One mechanism in Wilms’ tumor is a “loss of heterozygosity” at 11p15. This occurs when a cell loses the maternal copy of this chromosomal region and duplicates the paternal copy. This event leads to an overexpression of the growth-promoting IGF2 gene and a loss of the tumor-suppressing H19 and CDKN1C genes, creating an environment that encourages uncontrolled cell proliferation.

Beyond Wilms’ tumor, changes in the 11p15 region have been associated with other cancers, including rhabdomyosarcoma and adrenocortical carcinoma. In these contexts, the disruption of the balance between growth-promoting and growth-suppressing genes contributes to the disease. The increased cancer risk in individuals with BWS is linked to specific changes like pUPD or ICR1 methylation defects.

Diagnosis and Genetic Support

Identifying abnormalities in the chromosome 11p15 region requires specialized genetic testing. The diagnostic process begins with a physical evaluation by a clinician familiar with growth disorders. If a condition like BWS or RSS is suspected, laboratory tests are used to analyze the 11p15 region for characteristic genetic and epigenetic changes.

Common diagnostic techniques include methylation analysis, which examines the chemical tags on the DNA within the ICR1 and ICR2 domains. Another method is chromosomal microarray analysis, which can detect copy number variations, such as deletions or duplications. This can also identify uniparental disomy. Direct sequencing of genes like CDKN1C may be performed to find specific mutations.
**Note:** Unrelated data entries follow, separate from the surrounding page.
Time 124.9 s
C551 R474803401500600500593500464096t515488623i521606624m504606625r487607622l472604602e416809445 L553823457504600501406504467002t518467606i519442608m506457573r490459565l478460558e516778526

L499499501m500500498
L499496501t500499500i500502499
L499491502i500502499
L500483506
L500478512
Receiving a diagnosis related to chromosome 11p15 has significant implications for a family, making genetic counseling an important part of the process. Genetic counselors help families understand inheritance patterns, the chances of the condition recurring, and the potential health implications. They provide support, helping families navigate the medical system and connect with resources. This guidance allows families to make informed decisions regarding health management, such as cancer screening protocols for BWS.